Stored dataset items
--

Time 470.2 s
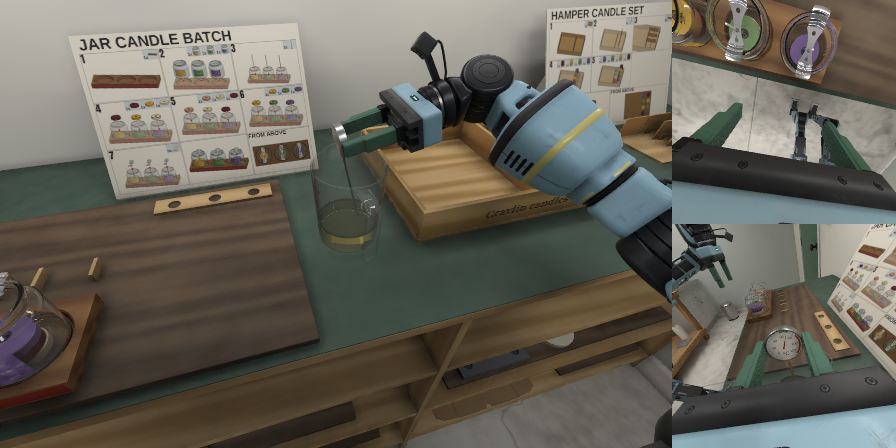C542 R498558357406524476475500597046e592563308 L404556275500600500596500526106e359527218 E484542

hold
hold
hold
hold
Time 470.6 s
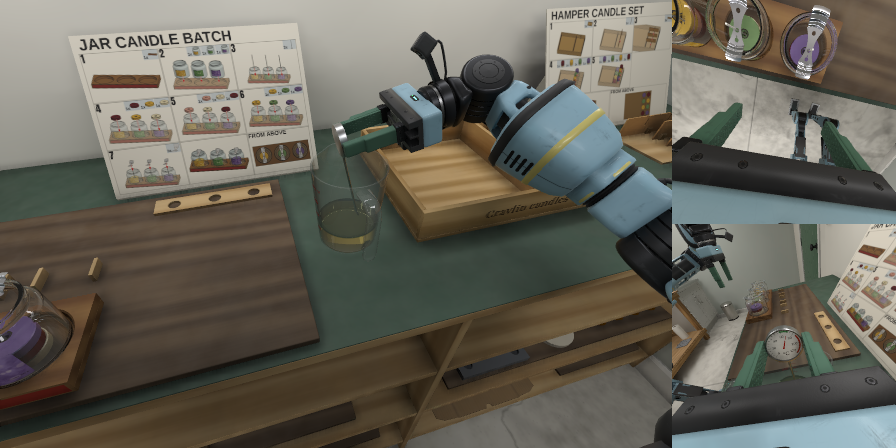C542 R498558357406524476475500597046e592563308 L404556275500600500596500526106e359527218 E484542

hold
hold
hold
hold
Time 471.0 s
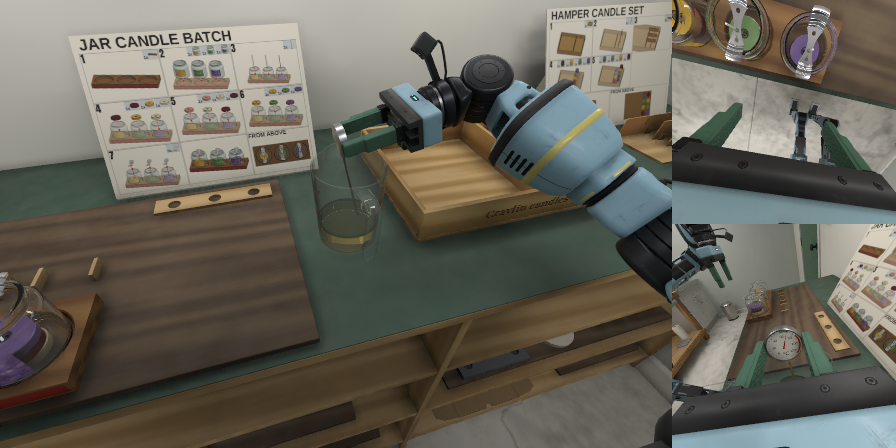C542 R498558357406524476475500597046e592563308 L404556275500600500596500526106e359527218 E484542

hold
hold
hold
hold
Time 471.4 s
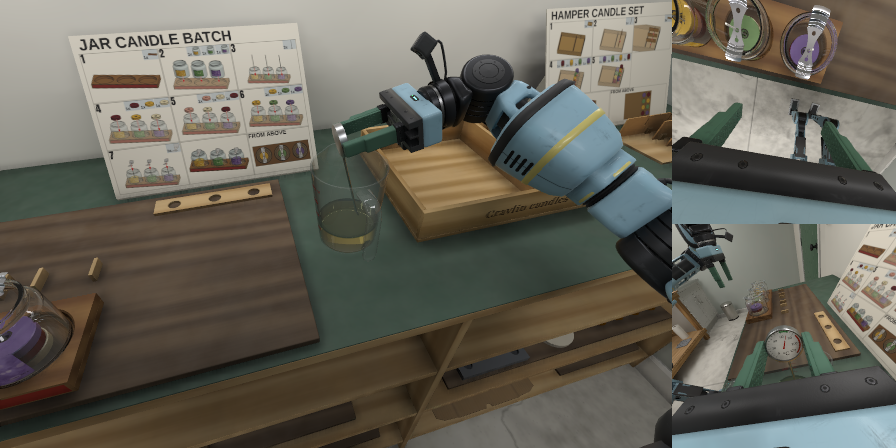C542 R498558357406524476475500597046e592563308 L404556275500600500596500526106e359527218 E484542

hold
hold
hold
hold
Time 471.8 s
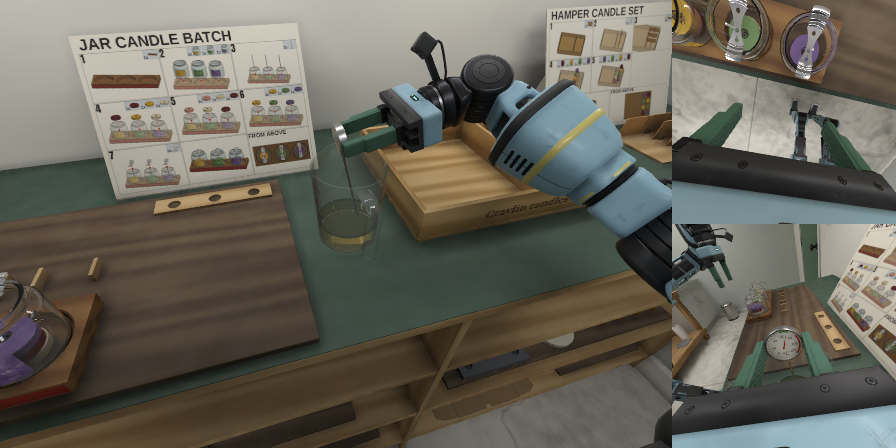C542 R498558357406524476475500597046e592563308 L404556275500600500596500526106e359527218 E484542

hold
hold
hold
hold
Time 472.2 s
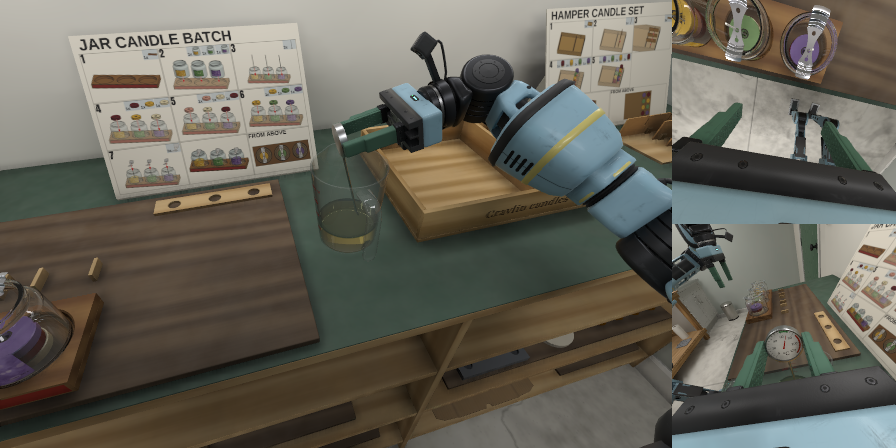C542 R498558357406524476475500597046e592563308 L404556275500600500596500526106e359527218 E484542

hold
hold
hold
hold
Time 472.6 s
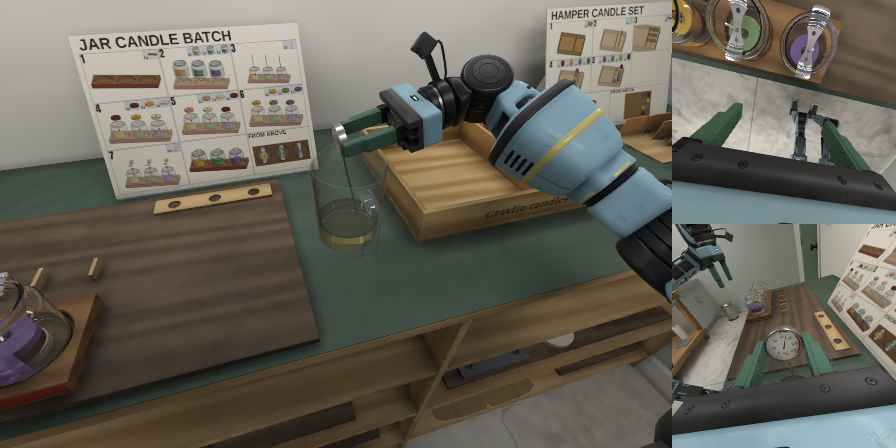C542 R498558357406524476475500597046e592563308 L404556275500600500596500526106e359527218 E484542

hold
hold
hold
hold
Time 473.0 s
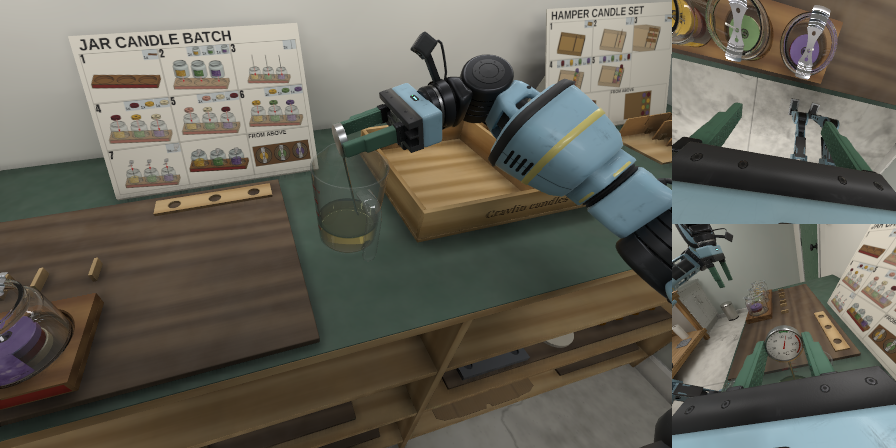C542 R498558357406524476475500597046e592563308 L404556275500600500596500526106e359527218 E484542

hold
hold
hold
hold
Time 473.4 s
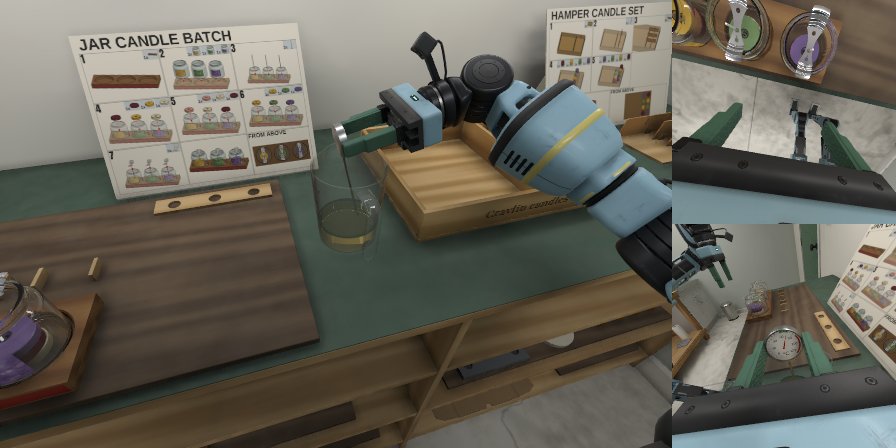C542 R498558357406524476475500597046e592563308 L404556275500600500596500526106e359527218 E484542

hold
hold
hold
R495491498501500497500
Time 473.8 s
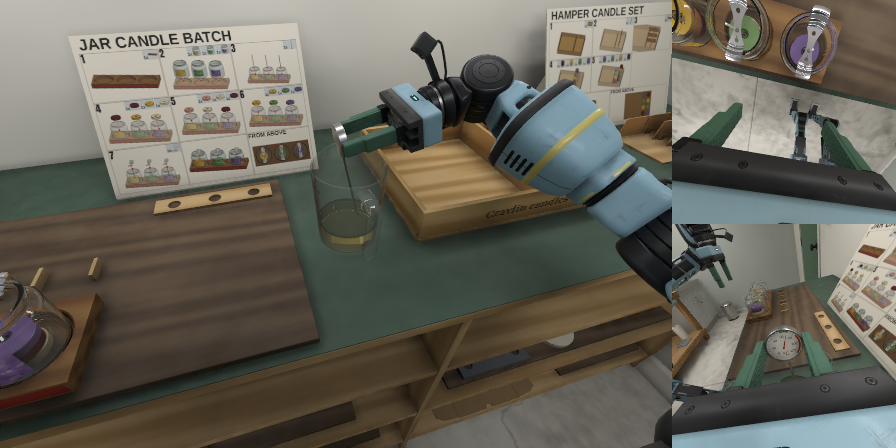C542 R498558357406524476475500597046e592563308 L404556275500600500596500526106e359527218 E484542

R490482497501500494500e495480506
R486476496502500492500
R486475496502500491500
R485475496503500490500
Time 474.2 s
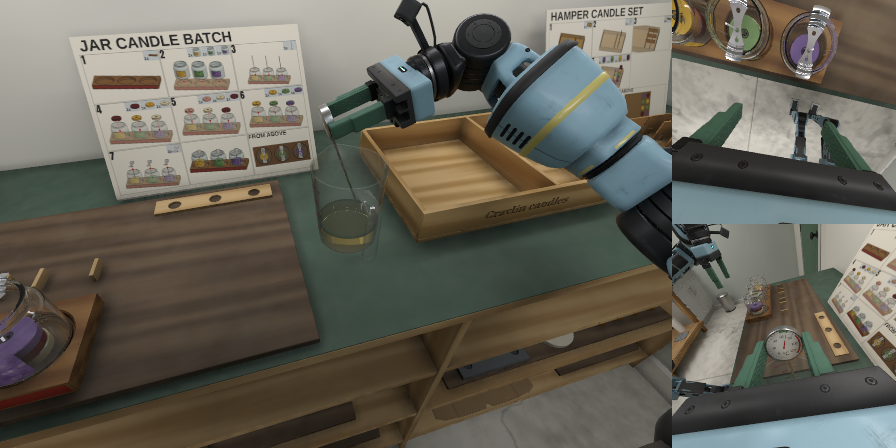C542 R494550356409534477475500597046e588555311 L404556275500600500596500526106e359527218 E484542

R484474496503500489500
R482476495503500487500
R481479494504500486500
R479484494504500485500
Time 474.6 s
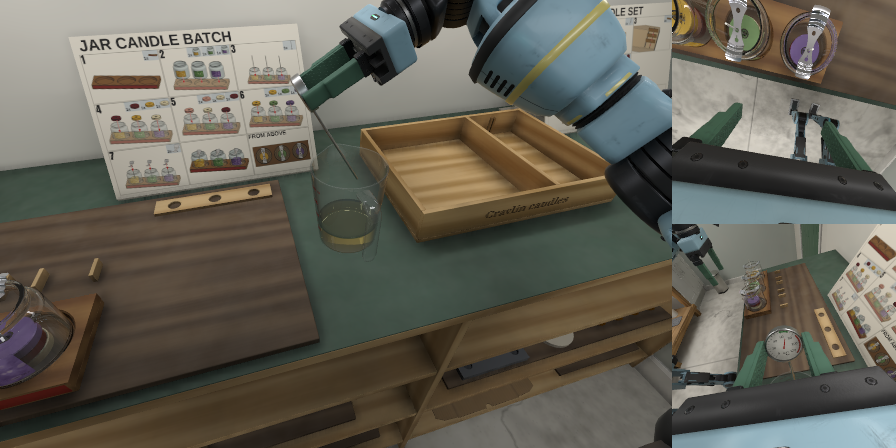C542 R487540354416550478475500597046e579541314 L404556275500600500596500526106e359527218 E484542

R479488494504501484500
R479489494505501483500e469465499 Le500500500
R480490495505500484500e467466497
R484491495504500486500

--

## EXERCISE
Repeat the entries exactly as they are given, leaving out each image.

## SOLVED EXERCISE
Time 470.2 s
C542 R498558357406524476475500597046e592563308 L404556275500600500596500526106e359527218 E484542

hold
hold
hold
hold
Time 470.6 s
C542 R498558357406524476475500597046e592563308 L404556275500600500596500526106e359527218 E484542

hold
hold
hold
hold
Time 471.0 s
C542 R498558357406524476475500597046e592563308 L404556275500600500596500526106e359527218 E484542

hold
hold
hold
hold
Time 471.4 s
C542 R498558357406524476475500597046e592563308 L404556275500600500596500526106e359527218 E484542

hold
hold
hold
hold
Time 471.8 s
C542 R498558357406524476475500597046e592563308 L404556275500600500596500526106e359527218 E484542

hold
hold
hold
hold
Time 472.2 s
C542 R498558357406524476475500597046e592563308 L404556275500600500596500526106e359527218 E484542

hold
hold
hold
hold
Time 472.6 s
C542 R498558357406524476475500597046e592563308 L404556275500600500596500526106e359527218 E484542

hold
hold
hold
hold
Time 473.0 s
C542 R498558357406524476475500597046e592563308 L404556275500600500596500526106e359527218 E484542

hold
hold
hold
hold
Time 473.4 s
C542 R498558357406524476475500597046e592563308 L404556275500600500596500526106e359527218 E484542

hold
hold
hold
R495491498501500497500
Time 473.8 s
C542 R498558357406524476475500597046e592563308 L404556275500600500596500526106e359527218 E484542

R490482497501500494500e495480506
R486476496502500492500
R486475496502500491500
R485475496503500490500
Time 474.2 s
C542 R494550356409534477475500597046e588555311 L404556275500600500596500526106e359527218 E484542

R484474496503500489500
R482476495503500487500
R481479494504500486500
R479484494504500485500
Time 474.6 s
C542 R487540354416550478475500597046e579541314 L404556275500600500596500526106e359527218 E484542

R479488494504501484500
R479489494505501483500e469465499 Le500500500
R480490495505500484500e467466497
R484491495504500486500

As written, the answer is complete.